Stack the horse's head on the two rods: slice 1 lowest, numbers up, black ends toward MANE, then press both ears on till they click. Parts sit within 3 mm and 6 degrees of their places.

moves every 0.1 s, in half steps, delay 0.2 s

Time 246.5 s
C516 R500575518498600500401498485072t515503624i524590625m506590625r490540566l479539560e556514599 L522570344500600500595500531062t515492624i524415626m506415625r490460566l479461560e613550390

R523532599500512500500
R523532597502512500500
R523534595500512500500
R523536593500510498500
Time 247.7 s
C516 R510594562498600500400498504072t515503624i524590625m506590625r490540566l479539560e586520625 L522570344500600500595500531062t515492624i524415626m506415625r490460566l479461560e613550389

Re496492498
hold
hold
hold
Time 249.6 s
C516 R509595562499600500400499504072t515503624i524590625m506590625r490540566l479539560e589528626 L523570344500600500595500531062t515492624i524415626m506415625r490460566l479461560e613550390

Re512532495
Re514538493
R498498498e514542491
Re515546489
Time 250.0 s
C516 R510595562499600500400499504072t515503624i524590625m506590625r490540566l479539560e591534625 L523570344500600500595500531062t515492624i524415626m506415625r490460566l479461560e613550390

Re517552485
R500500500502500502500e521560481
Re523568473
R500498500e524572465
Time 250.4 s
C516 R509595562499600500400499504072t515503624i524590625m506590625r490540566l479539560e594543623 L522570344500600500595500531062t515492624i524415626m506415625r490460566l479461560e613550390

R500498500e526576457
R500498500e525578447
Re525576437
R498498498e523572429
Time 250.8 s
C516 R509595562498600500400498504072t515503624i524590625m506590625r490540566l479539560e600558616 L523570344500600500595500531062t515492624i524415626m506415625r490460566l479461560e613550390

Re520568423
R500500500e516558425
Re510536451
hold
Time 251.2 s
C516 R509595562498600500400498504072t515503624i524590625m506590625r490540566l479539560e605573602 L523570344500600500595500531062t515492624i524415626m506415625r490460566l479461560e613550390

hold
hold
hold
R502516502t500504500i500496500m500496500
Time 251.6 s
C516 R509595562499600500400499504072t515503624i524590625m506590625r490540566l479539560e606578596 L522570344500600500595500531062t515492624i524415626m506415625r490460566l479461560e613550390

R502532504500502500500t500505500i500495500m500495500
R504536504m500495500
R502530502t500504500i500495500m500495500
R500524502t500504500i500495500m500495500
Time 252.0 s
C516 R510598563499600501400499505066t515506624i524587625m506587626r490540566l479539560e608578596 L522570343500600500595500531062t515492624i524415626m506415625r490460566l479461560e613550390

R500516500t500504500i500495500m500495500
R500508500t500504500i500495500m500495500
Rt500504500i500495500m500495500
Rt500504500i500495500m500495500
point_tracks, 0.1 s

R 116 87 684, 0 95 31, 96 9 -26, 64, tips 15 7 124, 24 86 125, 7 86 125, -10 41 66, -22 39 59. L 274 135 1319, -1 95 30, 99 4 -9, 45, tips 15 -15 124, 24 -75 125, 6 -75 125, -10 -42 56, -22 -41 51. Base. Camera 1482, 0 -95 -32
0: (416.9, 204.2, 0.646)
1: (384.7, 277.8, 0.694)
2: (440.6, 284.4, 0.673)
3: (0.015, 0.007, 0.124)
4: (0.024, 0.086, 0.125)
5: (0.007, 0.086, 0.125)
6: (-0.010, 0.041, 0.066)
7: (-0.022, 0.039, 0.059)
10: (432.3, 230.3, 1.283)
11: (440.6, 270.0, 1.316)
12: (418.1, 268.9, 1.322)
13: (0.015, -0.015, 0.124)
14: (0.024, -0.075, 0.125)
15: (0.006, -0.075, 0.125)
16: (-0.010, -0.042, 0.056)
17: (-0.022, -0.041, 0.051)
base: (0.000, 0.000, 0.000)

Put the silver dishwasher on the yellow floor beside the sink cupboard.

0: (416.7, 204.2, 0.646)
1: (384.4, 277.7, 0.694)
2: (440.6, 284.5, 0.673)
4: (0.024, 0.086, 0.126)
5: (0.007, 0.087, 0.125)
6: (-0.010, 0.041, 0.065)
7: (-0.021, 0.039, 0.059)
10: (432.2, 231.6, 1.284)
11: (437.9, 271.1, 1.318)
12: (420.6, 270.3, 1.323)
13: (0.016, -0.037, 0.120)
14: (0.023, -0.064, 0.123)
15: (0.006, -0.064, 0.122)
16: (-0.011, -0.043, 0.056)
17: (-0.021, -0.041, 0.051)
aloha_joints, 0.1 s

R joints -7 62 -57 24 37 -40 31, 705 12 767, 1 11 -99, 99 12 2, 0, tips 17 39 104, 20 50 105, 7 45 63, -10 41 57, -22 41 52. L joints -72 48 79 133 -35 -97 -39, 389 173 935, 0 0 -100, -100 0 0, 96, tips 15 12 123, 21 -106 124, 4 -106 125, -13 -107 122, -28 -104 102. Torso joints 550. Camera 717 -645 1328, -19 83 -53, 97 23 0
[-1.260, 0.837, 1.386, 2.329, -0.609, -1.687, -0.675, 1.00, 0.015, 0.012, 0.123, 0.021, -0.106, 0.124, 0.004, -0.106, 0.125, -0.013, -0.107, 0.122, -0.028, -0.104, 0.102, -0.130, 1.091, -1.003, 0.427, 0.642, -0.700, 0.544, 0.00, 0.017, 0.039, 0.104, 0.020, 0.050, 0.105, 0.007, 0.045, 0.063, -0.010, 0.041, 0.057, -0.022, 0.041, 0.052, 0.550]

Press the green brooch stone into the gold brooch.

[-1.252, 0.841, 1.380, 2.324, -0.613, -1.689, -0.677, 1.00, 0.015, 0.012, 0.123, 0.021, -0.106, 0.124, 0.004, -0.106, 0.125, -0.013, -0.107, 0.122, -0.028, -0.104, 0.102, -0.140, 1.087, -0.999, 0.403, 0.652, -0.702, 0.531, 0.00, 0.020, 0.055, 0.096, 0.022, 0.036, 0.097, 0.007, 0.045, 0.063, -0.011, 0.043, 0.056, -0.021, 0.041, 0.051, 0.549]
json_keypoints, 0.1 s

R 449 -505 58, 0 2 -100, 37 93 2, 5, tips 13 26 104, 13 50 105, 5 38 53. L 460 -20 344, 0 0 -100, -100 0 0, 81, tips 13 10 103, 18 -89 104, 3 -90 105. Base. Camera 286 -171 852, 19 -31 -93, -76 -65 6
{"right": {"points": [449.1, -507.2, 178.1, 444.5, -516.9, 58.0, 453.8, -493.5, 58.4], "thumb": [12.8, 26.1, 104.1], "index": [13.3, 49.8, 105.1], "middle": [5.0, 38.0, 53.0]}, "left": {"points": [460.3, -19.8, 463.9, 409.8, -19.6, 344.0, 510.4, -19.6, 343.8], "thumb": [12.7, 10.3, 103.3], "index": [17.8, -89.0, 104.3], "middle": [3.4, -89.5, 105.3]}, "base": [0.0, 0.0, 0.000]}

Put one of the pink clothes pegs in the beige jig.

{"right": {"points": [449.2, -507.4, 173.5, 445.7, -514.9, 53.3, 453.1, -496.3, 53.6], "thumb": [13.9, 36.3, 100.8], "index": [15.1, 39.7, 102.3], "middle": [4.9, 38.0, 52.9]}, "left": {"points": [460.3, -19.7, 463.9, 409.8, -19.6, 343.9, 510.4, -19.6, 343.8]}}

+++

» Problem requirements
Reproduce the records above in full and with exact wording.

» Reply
Stack the horse's head on the two rods: slice 1 lowest, numbers up, black ends toward MANE, then press both ears on till they click. Parts sit within 3 mm and 6 degrees of their places.

moves every 0.1 s, in half steps, delay 0.2 s

Time 246.5 s
C516 R500575518498600500401498485072t515503624i524590625m506590625r490540566l479539560e556514599 L522570344500600500595500531062t515492624i524415626m506415625r490460566l479461560e613550390

R523532599500512500500
R523532597502512500500
R523534595500512500500
R523536593500510498500
Time 247.7 s
C516 R510594562498600500400498504072t515503624i524590625m506590625r490540566l479539560e586520625 L522570344500600500595500531062t515492624i524415626m506415625r490460566l479461560e613550389

Re496492498
hold
hold
hold
Time 249.6 s
C516 R509595562499600500400499504072t515503624i524590625m506590625r490540566l479539560e589528626 L523570344500600500595500531062t515492624i524415626m506415625r490460566l479461560e613550390

Re512532495
Re514538493
R498498498e514542491
Re515546489
Time 250.0 s
C516 R510595562499600500400499504072t515503624i524590625m506590625r490540566l479539560e591534625 L523570344500600500595500531062t515492624i524415626m506415625r490460566l479461560e613550390

Re517552485
R500500500502500502500e521560481
Re523568473
R500498500e524572465
Time 250.4 s
C516 R509595562499600500400499504072t515503624i524590625m506590625r490540566l479539560e594543623 L522570344500600500595500531062t515492624i524415626m506415625r490460566l479461560e613550390

R500498500e526576457
R500498500e525578447
Re525576437
R498498498e523572429
Time 250.8 s
C516 R509595562498600500400498504072t515503624i524590625m506590625r490540566l479539560e600558616 L523570344500600500595500531062t515492624i524415626m506415625r490460566l479461560e613550390

Re520568423
R500500500e516558425
Re510536451
hold
Time 251.2 s
C516 R509595562498600500400498504072t515503624i524590625m506590625r490540566l479539560e605573602 L523570344500600500595500531062t515492624i524415626m506415625r490460566l479461560e613550390

hold
hold
hold
R502516502t500504500i500496500m500496500
Time 251.6 s
C516 R509595562499600500400499504072t515503624i524590625m506590625r490540566l479539560e606578596 L522570344500600500595500531062t515492624i524415626m506415625r490460566l479461560e613550390

R502532504500502500500t500505500i500495500m500495500
R504536504m500495500
R502530502t500504500i500495500m500495500
R500524502t500504500i500495500m500495500
Time 252.0 s
C516 R510598563499600501400499505066t515506624i524587625m506587626r490540566l479539560e608578596 L522570343500600500595500531062t515492624i524415626m506415625r490460566l479461560e613550390

R500516500t500504500i500495500m500495500
R500508500t500504500i500495500m500495500
Rt500504500i500495500m500495500
Rt500504500i500495500m500495500
point_tracks, 0.1 s

R 116 87 684, 0 95 31, 96 9 -26, 64, tips 15 7 124, 24 86 125, 7 86 125, -10 41 66, -22 39 59. L 274 135 1319, -1 95 30, 99 4 -9, 45, tips 15 -15 124, 24 -75 125, 6 -75 125, -10 -42 56, -22 -41 51. Base. Camera 1482, 0 -95 -32
0: (416.9, 204.2, 0.646)
1: (384.7, 277.8, 0.694)
2: (440.6, 284.4, 0.673)
3: (0.015, 0.007, 0.124)
4: (0.024, 0.086, 0.125)
5: (0.007, 0.086, 0.125)
6: (-0.010, 0.041, 0.066)
7: (-0.022, 0.039, 0.059)
10: (432.3, 230.3, 1.283)
11: (440.6, 270.0, 1.316)
12: (418.1, 268.9, 1.322)
13: (0.015, -0.015, 0.124)
14: (0.024, -0.075, 0.125)
15: (0.006, -0.075, 0.125)
16: (-0.010, -0.042, 0.056)
17: (-0.022, -0.041, 0.051)
base: (0.000, 0.000, 0.000)

Put the silver dishwasher on the yellow floor beside the sink cupboard.

0: (416.7, 204.2, 0.646)
1: (384.4, 277.7, 0.694)
2: (440.6, 284.5, 0.673)
4: (0.024, 0.086, 0.126)
5: (0.007, 0.087, 0.125)
6: (-0.010, 0.041, 0.065)
7: (-0.021, 0.039, 0.059)
10: (432.2, 231.6, 1.284)
11: (437.9, 271.1, 1.318)
12: (420.6, 270.3, 1.323)
13: (0.016, -0.037, 0.120)
14: (0.023, -0.064, 0.123)
15: (0.006, -0.064, 0.122)
16: (-0.011, -0.043, 0.056)
17: (-0.021, -0.041, 0.051)
aloha_joints, 0.1 s

R joints -7 62 -57 24 37 -40 31, 705 12 767, 1 11 -99, 99 12 2, 0, tips 17 39 104, 20 50 105, 7 45 63, -10 41 57, -22 41 52. L joints -72 48 79 133 -35 -97 -39, 389 173 935, 0 0 -100, -100 0 0, 96, tips 15 12 123, 21 -106 124, 4 -106 125, -13 -107 122, -28 -104 102. Torso joints 550. Camera 717 -645 1328, -19 83 -53, 97 23 0
[-1.260, 0.837, 1.386, 2.329, -0.609, -1.687, -0.675, 1.00, 0.015, 0.012, 0.123, 0.021, -0.106, 0.124, 0.004, -0.106, 0.125, -0.013, -0.107, 0.122, -0.028, -0.104, 0.102, -0.130, 1.091, -1.003, 0.427, 0.642, -0.700, 0.544, 0.00, 0.017, 0.039, 0.104, 0.020, 0.050, 0.105, 0.007, 0.045, 0.063, -0.010, 0.041, 0.057, -0.022, 0.041, 0.052, 0.550]

Press the green brooch stone into the gold brooch.

[-1.252, 0.841, 1.380, 2.324, -0.613, -1.689, -0.677, 1.00, 0.015, 0.012, 0.123, 0.021, -0.106, 0.124, 0.004, -0.106, 0.125, -0.013, -0.107, 0.122, -0.028, -0.104, 0.102, -0.140, 1.087, -0.999, 0.403, 0.652, -0.702, 0.531, 0.00, 0.020, 0.055, 0.096, 0.022, 0.036, 0.097, 0.007, 0.045, 0.063, -0.011, 0.043, 0.056, -0.021, 0.041, 0.051, 0.549]
json_keypoints, 0.1 s

R 449 -505 58, 0 2 -100, 37 93 2, 5, tips 13 26 104, 13 50 105, 5 38 53. L 460 -20 344, 0 0 -100, -100 0 0, 81, tips 13 10 103, 18 -89 104, 3 -90 105. Base. Camera 286 -171 852, 19 -31 -93, -76 -65 6
{"right": {"points": [449.1, -507.2, 178.1, 444.5, -516.9, 58.0, 453.8, -493.5, 58.4], "thumb": [12.8, 26.1, 104.1], "index": [13.3, 49.8, 105.1], "middle": [5.0, 38.0, 53.0]}, "left": {"points": [460.3, -19.8, 463.9, 409.8, -19.6, 344.0, 510.4, -19.6, 343.8], "thumb": [12.7, 10.3, 103.3], "index": [17.8, -89.0, 104.3], "middle": [3.4, -89.5, 105.3]}, "base": [0.0, 0.0, 0.000]}

Put one of the pink clothes pegs in the beige jig.

{"right": {"points": [449.2, -507.4, 173.5, 445.7, -514.9, 53.3, 453.1, -496.3, 53.6], "thumb": [13.9, 36.3, 100.8], "index": [15.1, 39.7, 102.3], "middle": [4.9, 38.0, 52.9]}, "left": {"points": [460.3, -19.7, 463.9, 409.8, -19.6, 343.9, 510.4, -19.6, 343.8]}}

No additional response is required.